Approach to the diagnosis of congenital myopathies

Abstract

Over the past decade there have been major advances in defining the genetic basis of the majority of congenital myopathy subtypes. However the relationship between each congenital myopathy, defined on histological grounds, and the genetic cause is complex. Many of the congenital myopathies are due to mutations in more than one gene, and mutations in the same gene can cause different muscle pathologies. The International Standard of Care Committee for Congenital Myopathies performed a literature review and consulted a group of experts in the field to develop a summary of (1) the key features common to all forms of congenital myopathy and (2) the specific features that help to discriminate between the different genetic subtypes. The consensus statement was refined by two rounds of on-line survey, and a three-day workshop. This consensus statement provides guidelines to the physician assessing the infant or child with hypotonia and weakness. We summarise the clinical features that are most suggestive of a congenital myopathy, the major differential diagnoses and the features on clinical examination, investigations, muscle pathology and muscle imaging that are suggestive of a specific genetic diagnosis to assist in prioritisation of genetic testing of known genes. As next generation sequencing becomes increasingly used as a diagnostic tool in clinical practise, these guidelines will assist in determining which sequence variations are likely to be pathogenic.

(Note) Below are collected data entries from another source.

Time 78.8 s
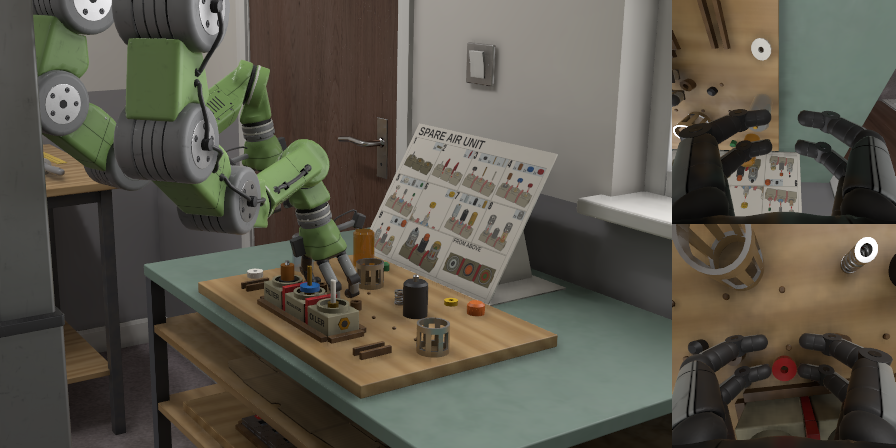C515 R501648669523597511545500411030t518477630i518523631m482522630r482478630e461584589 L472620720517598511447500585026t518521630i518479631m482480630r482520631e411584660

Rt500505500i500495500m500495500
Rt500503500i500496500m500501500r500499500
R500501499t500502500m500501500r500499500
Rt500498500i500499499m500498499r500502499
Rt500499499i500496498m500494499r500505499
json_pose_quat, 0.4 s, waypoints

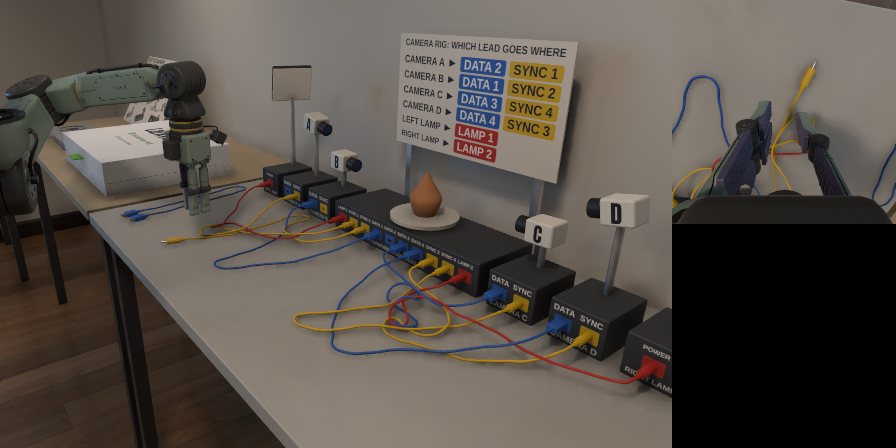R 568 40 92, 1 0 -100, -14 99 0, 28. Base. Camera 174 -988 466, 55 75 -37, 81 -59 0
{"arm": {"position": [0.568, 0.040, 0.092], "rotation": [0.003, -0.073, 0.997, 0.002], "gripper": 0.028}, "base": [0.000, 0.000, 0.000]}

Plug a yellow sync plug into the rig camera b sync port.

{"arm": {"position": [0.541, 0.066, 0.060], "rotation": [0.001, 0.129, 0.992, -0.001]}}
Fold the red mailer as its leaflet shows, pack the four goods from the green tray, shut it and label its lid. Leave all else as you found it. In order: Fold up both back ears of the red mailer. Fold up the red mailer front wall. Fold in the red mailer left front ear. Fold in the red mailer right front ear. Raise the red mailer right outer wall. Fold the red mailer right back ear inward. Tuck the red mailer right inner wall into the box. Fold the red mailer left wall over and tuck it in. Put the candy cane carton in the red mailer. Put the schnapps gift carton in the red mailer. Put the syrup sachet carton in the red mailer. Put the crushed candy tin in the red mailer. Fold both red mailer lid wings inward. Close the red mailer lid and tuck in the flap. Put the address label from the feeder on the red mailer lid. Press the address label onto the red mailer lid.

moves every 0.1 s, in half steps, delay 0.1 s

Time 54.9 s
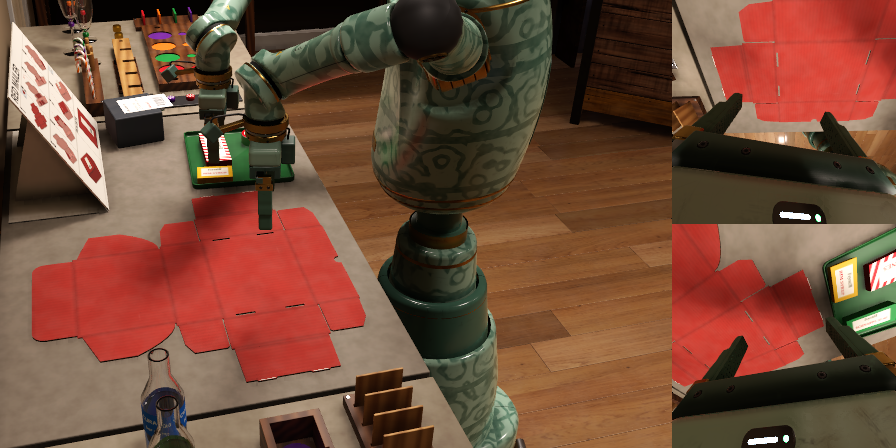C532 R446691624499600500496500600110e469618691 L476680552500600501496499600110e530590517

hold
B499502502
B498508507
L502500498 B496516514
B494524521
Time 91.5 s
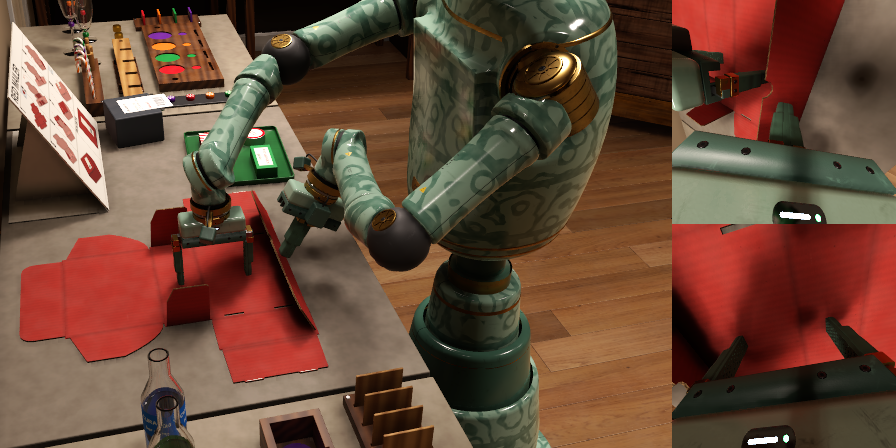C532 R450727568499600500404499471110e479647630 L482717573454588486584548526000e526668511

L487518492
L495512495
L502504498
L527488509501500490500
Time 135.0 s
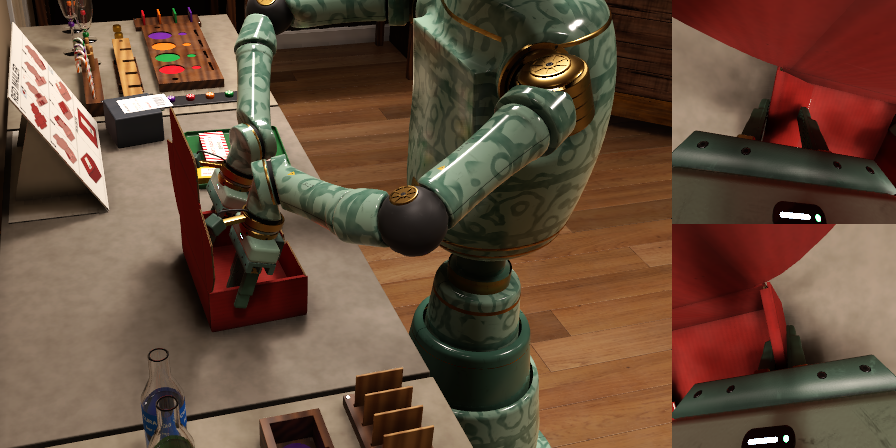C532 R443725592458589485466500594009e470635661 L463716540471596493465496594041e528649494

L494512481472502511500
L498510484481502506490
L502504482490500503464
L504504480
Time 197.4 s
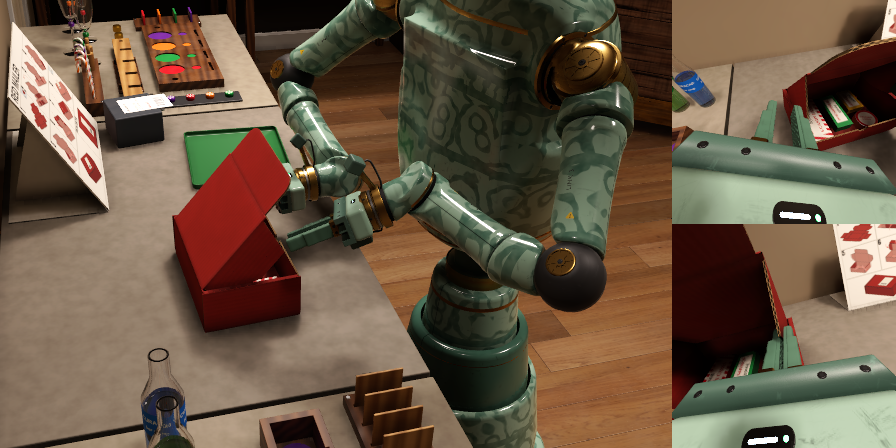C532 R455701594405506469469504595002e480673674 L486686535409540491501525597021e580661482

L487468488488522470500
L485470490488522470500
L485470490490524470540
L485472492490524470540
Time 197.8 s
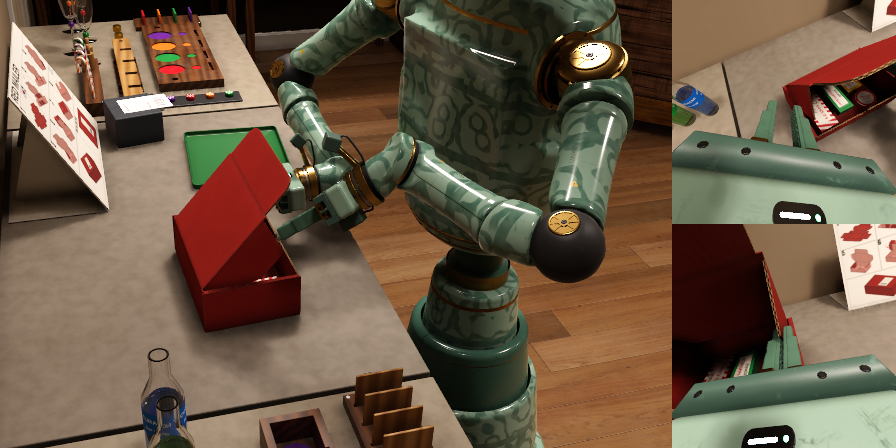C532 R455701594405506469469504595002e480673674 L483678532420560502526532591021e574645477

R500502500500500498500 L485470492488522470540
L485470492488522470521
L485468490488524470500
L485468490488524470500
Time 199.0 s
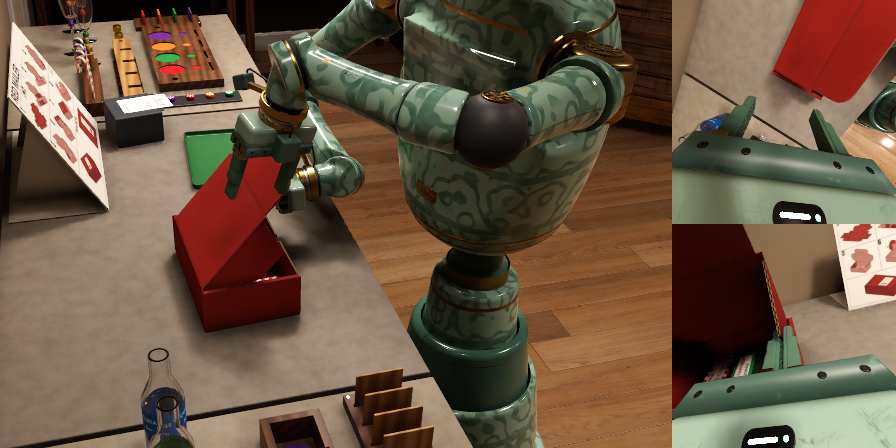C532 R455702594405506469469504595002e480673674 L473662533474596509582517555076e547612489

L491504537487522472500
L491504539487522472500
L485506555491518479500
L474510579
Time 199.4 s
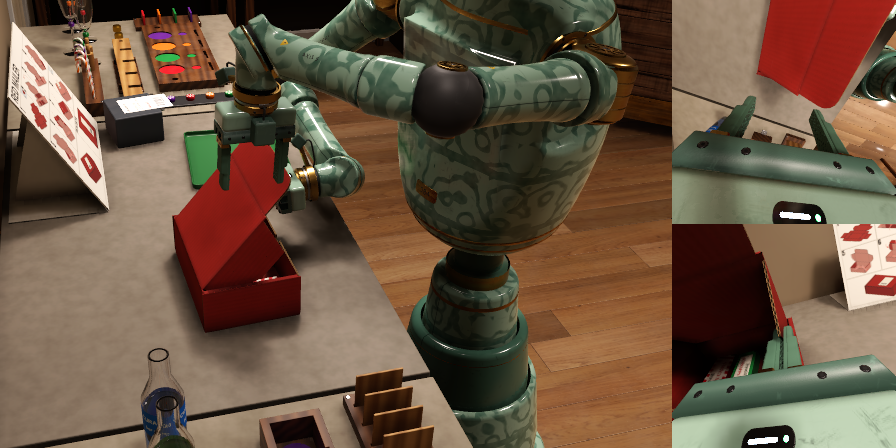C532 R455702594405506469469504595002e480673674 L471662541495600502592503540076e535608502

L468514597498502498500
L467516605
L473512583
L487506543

Keywords: Congenital myopathy; Diagnosis; Guidelines.

Fig. 1

Facial involvement in congenital myopathies. (A) Pronounced facial weakness, particularly affecting the lower face and mouth resulting in craniofacial dysmorphism (“myopathic facies”) in sisters aged 6 years and 3 months with autosomal recessive nemaline myopathy (likely due to nebulin). (B) Ptosis and ophthalmoplegia in a patient with DNM2-related centronuclear myopathy at age 9 years.

Fig. 2

Pathological features that define the major subtypes of congenital myopathy. (A) Nemaline rods: Biopsy from patient with nemaline myopathy with a dominant mutation in the ACTA1 gene, showing clusters of purple staining rods at the periphery of most fibres and some internal within fibres (Gomori trichrome). (B) Central cores: Biopsy of the quadriceps from a three year old patient with central core disease with a dominant mutation in the ryanodine receptor gene showing mild variation in fibre size (fibre diameter range 15–65 mm), fibre type uniformity and numerous cores of varying size centrally or peripherally (oxidative enzyme stain SDH). (C) Central nuclei: Quadriceps biopsy from a 28 year old patient with autosomal dominant centronuclear myopathy due to a DNM2 mutation. The biopsy demonstrated small type 1 fibres and centrally placed nuclei in the majority of fibres (H&E). (D) Central nuclei (longitudinal section): Quadriceps biopsy from a case of X-linked myotubular myopathy aged 8 months showing large central nuclei. Note the widely spaced nuclei which affects the number seen in transverse section Most fibres are less than 10 mm in diameter. (E) Multiminicores: Areas in both fibre types of varying size and number devoid of oxidative enzyme stain in a quadriceps biopsy from a case of ‘multi-minicore disease’ aged 11 years with recessive mutations in the SEPN1 gene (NADH-TR). (F) Congenital fibre type disproportion with mutation in ACTA1: The only apparent pathology in this case was the small size of the dark-staining type 1 fibres and type 1 fibre predominance (ATPase preincubated at pH 4.3). Fibre diameter 25–70 mm.

Fig. 3

Muscle magnetic resonance imaging (MRI) in the diagnosis of the congenital myopathies: T1-weighted images, transverse sections, through the thigh (A–D) and the lower leg (E–H) in a normal control (A,E) and patients with RYR1-related dominant central core disease (CCD) (B,F), DNM2-related dominant centronuclear myopathy (CNM) (C,G) and NEB-related recessive nemaline myopathy (NM) (D,H). In RYR1-related dominant CCD (B,F), there is marked involvement of the thigh with relative sparing of rectus femoris (RF), adductor longus (AL), gracilis (G) and hamstring muscles. In the lower leg, soleus (So), gastrocnemius lateralis (Gl) and peroneal group (PG) are markedly affected whereas tibialis anterior (AT), tibialis posterior (TP) and gastrocnemius medialis (Gm) are relatively spared. In DNM2-related dominant centronuclear myopathy (CNM) (C,G), the thigh is diffusely affected with prominent involvement of rectus femoris (RF) and adductor longus (AL) compared to other muscle groups. In the lower leg, there is diffuse involvement of all muscle groups with relative sparing of the tibialis posterior (TP). In NEB-related recessive nemaline myopathy (NM) (D,H), the thigh is spared whereas the lower leg shows early involvement of the tibialis anterior (AT) and, to a lesser extent, soleus (So), in keeping with the clinical finding of early distal involvement in NM. (Composite image from [74,85,93]).